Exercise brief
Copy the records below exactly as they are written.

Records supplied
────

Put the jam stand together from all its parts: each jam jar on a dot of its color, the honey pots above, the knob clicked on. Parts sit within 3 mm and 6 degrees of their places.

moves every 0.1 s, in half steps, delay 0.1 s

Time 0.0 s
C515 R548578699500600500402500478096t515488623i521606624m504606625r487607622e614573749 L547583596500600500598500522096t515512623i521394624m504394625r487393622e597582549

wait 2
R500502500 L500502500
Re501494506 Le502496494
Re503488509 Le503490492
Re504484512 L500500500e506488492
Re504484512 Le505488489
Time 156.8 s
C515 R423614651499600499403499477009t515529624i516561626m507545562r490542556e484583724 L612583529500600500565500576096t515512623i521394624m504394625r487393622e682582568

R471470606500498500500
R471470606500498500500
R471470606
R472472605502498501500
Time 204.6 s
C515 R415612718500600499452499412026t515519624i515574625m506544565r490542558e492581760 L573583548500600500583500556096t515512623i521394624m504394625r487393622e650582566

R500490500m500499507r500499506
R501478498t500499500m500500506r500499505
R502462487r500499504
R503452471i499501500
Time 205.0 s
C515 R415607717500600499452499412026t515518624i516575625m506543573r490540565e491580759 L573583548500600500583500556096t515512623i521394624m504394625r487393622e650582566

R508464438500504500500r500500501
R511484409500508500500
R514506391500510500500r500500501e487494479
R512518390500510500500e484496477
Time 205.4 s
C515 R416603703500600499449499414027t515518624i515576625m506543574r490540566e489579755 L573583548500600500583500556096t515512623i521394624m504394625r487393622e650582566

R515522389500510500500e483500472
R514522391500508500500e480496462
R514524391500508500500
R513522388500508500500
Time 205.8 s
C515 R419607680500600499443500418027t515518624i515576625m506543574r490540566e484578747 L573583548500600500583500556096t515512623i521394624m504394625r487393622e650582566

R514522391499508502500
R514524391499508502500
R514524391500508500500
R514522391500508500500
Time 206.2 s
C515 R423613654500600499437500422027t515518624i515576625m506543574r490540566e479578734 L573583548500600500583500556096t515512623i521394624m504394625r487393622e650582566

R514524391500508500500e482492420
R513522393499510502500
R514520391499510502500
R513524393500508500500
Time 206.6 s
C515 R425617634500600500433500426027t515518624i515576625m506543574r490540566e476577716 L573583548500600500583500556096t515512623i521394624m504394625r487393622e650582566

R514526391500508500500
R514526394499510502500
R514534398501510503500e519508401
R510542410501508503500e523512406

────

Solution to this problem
Put the jam stand together from all its parts: each jam jar on a dot of its color, the honey pots above, the knob clicked on. Parts sit within 3 mm and 6 degrees of their places.

moves every 0.1 s, in half steps, delay 0.1 s

Time 0.0 s
C515 R548578699500600500402500478096t515488623i521606624m504606625r487607622e614573749 L547583596500600500598500522096t515512623i521394624m504394625r487393622e597582549

wait 2
R500502500 L500502500
Re501494506 Le502496494
Re503488509 Le503490492
Re504484512 L500500500e506488492
Re504484512 Le505488489
Time 156.8 s
C515 R423614651499600499403499477009t515529624i516561626m507545562r490542556e484583724 L612583529500600500565500576096t515512623i521394624m504394625r487393622e682582568

R471470606500498500500
R471470606500498500500
R471470606
R472472605502498501500
Time 204.6 s
C515 R415612718500600499452499412026t515519624i515574625m506544565r490542558e492581760 L573583548500600500583500556096t515512623i521394624m504394625r487393622e650582566

R500490500m500499507r500499506
R501478498t500499500m500500506r500499505
R502462487r500499504
R503452471i499501500
Time 205.0 s
C515 R415607717500600499452499412026t515518624i516575625m506543573r490540565e491580759 L573583548500600500583500556096t515512623i521394624m504394625r487393622e650582566

R508464438500504500500r500500501
R511484409500508500500
R514506391500510500500r500500501e487494479
R512518390500510500500e484496477
Time 205.4 s
C515 R416603703500600499449499414027t515518624i515576625m506543574r490540566e489579755 L573583548500600500583500556096t515512623i521394624m504394625r487393622e650582566

R515522389500510500500e483500472
R514522391500508500500e480496462
R514524391500508500500
R513522388500508500500
Time 205.8 s
C515 R419607680500600499443500418027t515518624i515576625m506543574r490540566e484578747 L573583548500600500583500556096t515512623i521394624m504394625r487393622e650582566

R514522391499508502500
R514524391499508502500
R514524391500508500500
R514522391500508500500
Time 206.2 s
C515 R423613654500600499437500422027t515518624i515576625m506543574r490540566e479578734 L573583548500600500583500556096t515512623i521394624m504394625r487393622e650582566

R514524391500508500500e482492420
R513522393499510502500
R514520391499510502500
R513524393500508500500
Time 206.6 s
C515 R425617634500600500433500426027t515518624i515576625m506543574r490540566e476577716 L573583548500600500583500556096t515512623i521394624m504394625r487393622e650582566

R514526391500508500500
R514526394499510502500
R514534398501510503500e519508401
R510542410501508503500e523512406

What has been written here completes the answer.